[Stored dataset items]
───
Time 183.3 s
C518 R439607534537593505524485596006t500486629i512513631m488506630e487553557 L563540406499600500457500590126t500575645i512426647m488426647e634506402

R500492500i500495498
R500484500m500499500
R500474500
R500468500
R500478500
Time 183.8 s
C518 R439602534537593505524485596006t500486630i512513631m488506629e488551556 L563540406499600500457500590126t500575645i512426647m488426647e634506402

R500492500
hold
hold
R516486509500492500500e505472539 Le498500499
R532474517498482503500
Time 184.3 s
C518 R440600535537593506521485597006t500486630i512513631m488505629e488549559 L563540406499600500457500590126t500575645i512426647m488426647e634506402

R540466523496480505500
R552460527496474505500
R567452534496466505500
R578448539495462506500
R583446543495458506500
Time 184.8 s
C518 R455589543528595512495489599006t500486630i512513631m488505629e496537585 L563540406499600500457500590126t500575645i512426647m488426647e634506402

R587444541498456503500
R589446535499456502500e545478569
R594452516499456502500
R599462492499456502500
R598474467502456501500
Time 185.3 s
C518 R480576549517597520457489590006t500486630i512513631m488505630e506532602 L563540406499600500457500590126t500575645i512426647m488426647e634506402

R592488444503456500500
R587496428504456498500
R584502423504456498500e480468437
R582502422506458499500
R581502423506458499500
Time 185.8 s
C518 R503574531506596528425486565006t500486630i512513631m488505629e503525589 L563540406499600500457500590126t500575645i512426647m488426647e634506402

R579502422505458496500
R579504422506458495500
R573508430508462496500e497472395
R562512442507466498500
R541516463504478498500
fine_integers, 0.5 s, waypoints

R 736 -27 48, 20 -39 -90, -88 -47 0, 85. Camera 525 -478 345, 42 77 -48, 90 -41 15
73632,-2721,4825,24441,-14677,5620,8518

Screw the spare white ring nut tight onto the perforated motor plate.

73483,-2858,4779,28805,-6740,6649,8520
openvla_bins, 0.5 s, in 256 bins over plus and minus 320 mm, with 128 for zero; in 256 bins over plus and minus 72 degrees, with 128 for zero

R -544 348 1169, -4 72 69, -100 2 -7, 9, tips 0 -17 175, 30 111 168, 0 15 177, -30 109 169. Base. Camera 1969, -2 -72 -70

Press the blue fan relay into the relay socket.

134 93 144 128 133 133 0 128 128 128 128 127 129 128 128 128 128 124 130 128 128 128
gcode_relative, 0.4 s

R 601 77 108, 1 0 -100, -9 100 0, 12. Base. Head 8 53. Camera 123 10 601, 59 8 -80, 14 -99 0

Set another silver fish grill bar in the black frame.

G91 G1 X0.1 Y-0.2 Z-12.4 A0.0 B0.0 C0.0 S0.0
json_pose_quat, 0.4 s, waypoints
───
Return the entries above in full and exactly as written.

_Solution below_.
Time 183.3 s
C518 R439607534537593505524485596006t500486629i512513631m488506630e487553557 L563540406499600500457500590126t500575645i512426647m488426647e634506402

R500492500i500495498
R500484500m500499500
R500474500
R500468500
R500478500
Time 183.8 s
C518 R439602534537593505524485596006t500486630i512513631m488506629e488551556 L563540406499600500457500590126t500575645i512426647m488426647e634506402

R500492500
hold
hold
R516486509500492500500e505472539 Le498500499
R532474517498482503500
Time 184.3 s
C518 R440600535537593506521485597006t500486630i512513631m488505629e488549559 L563540406499600500457500590126t500575645i512426647m488426647e634506402

R540466523496480505500
R552460527496474505500
R567452534496466505500
R578448539495462506500
R583446543495458506500
Time 184.8 s
C518 R455589543528595512495489599006t500486630i512513631m488505629e496537585 L563540406499600500457500590126t500575645i512426647m488426647e634506402

R587444541498456503500
R589446535499456502500e545478569
R594452516499456502500
R599462492499456502500
R598474467502456501500
Time 185.3 s
C518 R480576549517597520457489590006t500486630i512513631m488505630e506532602 L563540406499600500457500590126t500575645i512426647m488426647e634506402

R592488444503456500500
R587496428504456498500
R584502423504456498500e480468437
R582502422506458499500
R581502423506458499500
Time 185.8 s
C518 R503574531506596528425486565006t500486630i512513631m488505629e503525589 L563540406499600500457500590126t500575645i512426647m488426647e634506402

R579502422505458496500
R579504422506458495500
R573508430508462496500e497472395
R562512442507466498500
R541516463504478498500
fine_integers, 0.5 s, waypoints

R 736 -27 48, 20 -39 -90, -88 -47 0, 85. Camera 525 -478 345, 42 77 -48, 90 -41 15
73632,-2721,4825,24441,-14677,5620,8518

Screw the spare white ring nut tight onto the perforated motor plate.

73483,-2858,4779,28805,-6740,6649,8520
openvla_bins, 0.5 s, in 256 bins over plus and minus 320 mm, with 128 for zero; in 256 bins over plus and minus 72 degrees, with 128 for zero

R -544 348 1169, -4 72 69, -100 2 -7, 9, tips 0 -17 175, 30 111 168, 0 15 177, -30 109 169. Base. Camera 1969, -2 -72 -70

Press the blue fan relay into the relay socket.

134 93 144 128 133 133 0 128 128 128 128 127 129 128 128 128 128 124 130 128 128 128
gcode_relative, 0.4 s

R 601 77 108, 1 0 -100, -9 100 0, 12. Base. Head 8 53. Camera 123 10 601, 59 8 -80, 14 -99 0

Set another silver fish grill bar in the black frame.

G91 G1 X0.1 Y-0.2 Z-12.4 A0.0 B0.0 C0.0 S0.0
json_pose_quat, 0.4 s, waypoints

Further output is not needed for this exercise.